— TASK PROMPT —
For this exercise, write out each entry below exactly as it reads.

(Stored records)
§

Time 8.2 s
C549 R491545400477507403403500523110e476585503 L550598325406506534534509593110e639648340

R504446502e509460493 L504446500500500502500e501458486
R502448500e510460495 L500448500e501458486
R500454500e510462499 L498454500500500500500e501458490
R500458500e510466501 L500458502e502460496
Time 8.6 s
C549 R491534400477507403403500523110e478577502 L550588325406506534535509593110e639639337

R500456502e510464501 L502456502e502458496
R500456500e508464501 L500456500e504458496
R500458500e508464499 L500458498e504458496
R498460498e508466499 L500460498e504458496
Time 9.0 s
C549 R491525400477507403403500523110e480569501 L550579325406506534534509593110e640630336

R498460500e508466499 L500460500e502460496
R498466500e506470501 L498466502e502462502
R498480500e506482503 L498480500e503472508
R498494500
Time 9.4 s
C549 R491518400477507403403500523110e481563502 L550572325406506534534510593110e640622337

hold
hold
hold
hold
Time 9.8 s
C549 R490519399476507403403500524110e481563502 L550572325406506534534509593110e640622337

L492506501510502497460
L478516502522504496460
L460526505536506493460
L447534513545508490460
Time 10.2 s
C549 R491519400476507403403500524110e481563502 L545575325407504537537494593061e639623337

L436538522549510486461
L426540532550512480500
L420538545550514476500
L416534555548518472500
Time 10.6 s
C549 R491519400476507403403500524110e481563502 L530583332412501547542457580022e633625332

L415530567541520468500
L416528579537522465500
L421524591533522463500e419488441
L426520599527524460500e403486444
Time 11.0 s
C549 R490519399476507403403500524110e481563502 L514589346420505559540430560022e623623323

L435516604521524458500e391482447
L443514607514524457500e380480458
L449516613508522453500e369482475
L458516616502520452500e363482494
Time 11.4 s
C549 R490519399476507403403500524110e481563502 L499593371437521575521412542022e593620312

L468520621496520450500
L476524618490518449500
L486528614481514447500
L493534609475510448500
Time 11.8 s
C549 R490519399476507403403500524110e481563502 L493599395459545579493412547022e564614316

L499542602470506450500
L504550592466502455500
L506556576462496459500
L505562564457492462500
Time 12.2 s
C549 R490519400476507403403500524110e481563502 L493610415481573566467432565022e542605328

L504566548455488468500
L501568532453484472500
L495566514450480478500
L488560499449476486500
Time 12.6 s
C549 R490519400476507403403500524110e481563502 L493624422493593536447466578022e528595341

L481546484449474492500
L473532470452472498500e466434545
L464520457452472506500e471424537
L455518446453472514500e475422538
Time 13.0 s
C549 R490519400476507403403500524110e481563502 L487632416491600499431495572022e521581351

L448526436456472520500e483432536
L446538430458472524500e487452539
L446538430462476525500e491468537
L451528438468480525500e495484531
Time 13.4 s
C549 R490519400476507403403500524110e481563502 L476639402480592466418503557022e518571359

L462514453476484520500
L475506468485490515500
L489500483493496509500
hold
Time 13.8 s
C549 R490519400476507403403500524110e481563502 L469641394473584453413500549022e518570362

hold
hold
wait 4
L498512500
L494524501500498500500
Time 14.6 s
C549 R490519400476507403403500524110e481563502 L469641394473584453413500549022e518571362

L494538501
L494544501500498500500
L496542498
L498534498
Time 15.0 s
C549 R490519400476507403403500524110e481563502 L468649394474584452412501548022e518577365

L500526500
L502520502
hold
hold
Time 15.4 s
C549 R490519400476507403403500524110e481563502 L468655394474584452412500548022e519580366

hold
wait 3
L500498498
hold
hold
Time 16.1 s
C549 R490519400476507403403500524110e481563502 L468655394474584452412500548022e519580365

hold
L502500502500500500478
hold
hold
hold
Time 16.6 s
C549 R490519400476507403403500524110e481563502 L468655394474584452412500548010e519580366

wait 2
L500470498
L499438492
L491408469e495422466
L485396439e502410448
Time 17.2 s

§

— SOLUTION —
Time 8.2 s
C549 R491545400477507403403500523110e476585503 L550598325406506534534509593110e639648340

R504446502e509460493 L504446500500500502500e501458486
R502448500e510460495 L500448500e501458486
R500454500e510462499 L498454500500500500500e501458490
R500458500e510466501 L500458502e502460496
Time 8.6 s
C549 R491534400477507403403500523110e478577502 L550588325406506534535509593110e639639337

R500456502e510464501 L502456502e502458496
R500456500e508464501 L500456500e504458496
R500458500e508464499 L500458498e504458496
R498460498e508466499 L500460498e504458496
Time 9.0 s
C549 R491525400477507403403500523110e480569501 L550579325406506534534509593110e640630336

R498460500e508466499 L500460500e502460496
R498466500e506470501 L498466502e502462502
R498480500e506482503 L498480500e503472508
R498494500
Time 9.4 s
C549 R491518400477507403403500523110e481563502 L550572325406506534534510593110e640622337

hold
hold
hold
hold
Time 9.8 s
C549 R490519399476507403403500524110e481563502 L550572325406506534534509593110e640622337

L492506501510502497460
L478516502522504496460
L460526505536506493460
L447534513545508490460
Time 10.2 s
C549 R491519400476507403403500524110e481563502 L545575325407504537537494593061e639623337

L436538522549510486461
L426540532550512480500
L420538545550514476500
L416534555548518472500
Time 10.6 s
C549 R491519400476507403403500524110e481563502 L530583332412501547542457580022e633625332

L415530567541520468500
L416528579537522465500
L421524591533522463500e419488441
L426520599527524460500e403486444
Time 11.0 s
C549 R490519399476507403403500524110e481563502 L514589346420505559540430560022e623623323

L435516604521524458500e391482447
L443514607514524457500e380480458
L449516613508522453500e369482475
L458516616502520452500e363482494
Time 11.4 s
C549 R490519399476507403403500524110e481563502 L499593371437521575521412542022e593620312

L468520621496520450500
L476524618490518449500
L486528614481514447500
L493534609475510448500
Time 11.8 s
C549 R490519399476507403403500524110e481563502 L493599395459545579493412547022e564614316

L499542602470506450500
L504550592466502455500
L506556576462496459500
L505562564457492462500
Time 12.2 s
C549 R490519400476507403403500524110e481563502 L493610415481573566467432565022e542605328

L504566548455488468500
L501568532453484472500
L495566514450480478500
L488560499449476486500
Time 12.6 s
C549 R490519400476507403403500524110e481563502 L493624422493593536447466578022e528595341

L481546484449474492500
L473532470452472498500e466434545
L464520457452472506500e471424537
L455518446453472514500e475422538
Time 13.0 s
C549 R490519400476507403403500524110e481563502 L487632416491600499431495572022e521581351

L448526436456472520500e483432536
L446538430458472524500e487452539
L446538430462476525500e491468537
L451528438468480525500e495484531
Time 13.4 s
C549 R490519400476507403403500524110e481563502 L476639402480592466418503557022e518571359

L462514453476484520500
L475506468485490515500
L489500483493496509500
hold
Time 13.8 s
C549 R490519400476507403403500524110e481563502 L469641394473584453413500549022e518570362

hold
hold
wait 4
L498512500
L494524501500498500500
Time 14.6 s
C549 R490519400476507403403500524110e481563502 L469641394473584453413500549022e518571362

L494538501
L494544501500498500500
L496542498
L498534498
Time 15.0 s
C549 R490519400476507403403500524110e481563502 L468649394474584452412501548022e518577365

L500526500
L502520502
hold
hold
Time 15.4 s
C549 R490519400476507403403500524110e481563502 L468655394474584452412500548022e519580366

hold
wait 3
L500498498
hold
hold
Time 16.1 s
C549 R490519400476507403403500524110e481563502 L468655394474584452412500548022e519580365

hold
L502500502500500500478
hold
hold
hold
Time 16.6 s
C549 R490519400476507403403500524110e481563502 L468655394474584452412500548010e519580366

wait 2
L500470498
L499438492
L491408469e495422466
L485396439e502410448
Time 17.2 s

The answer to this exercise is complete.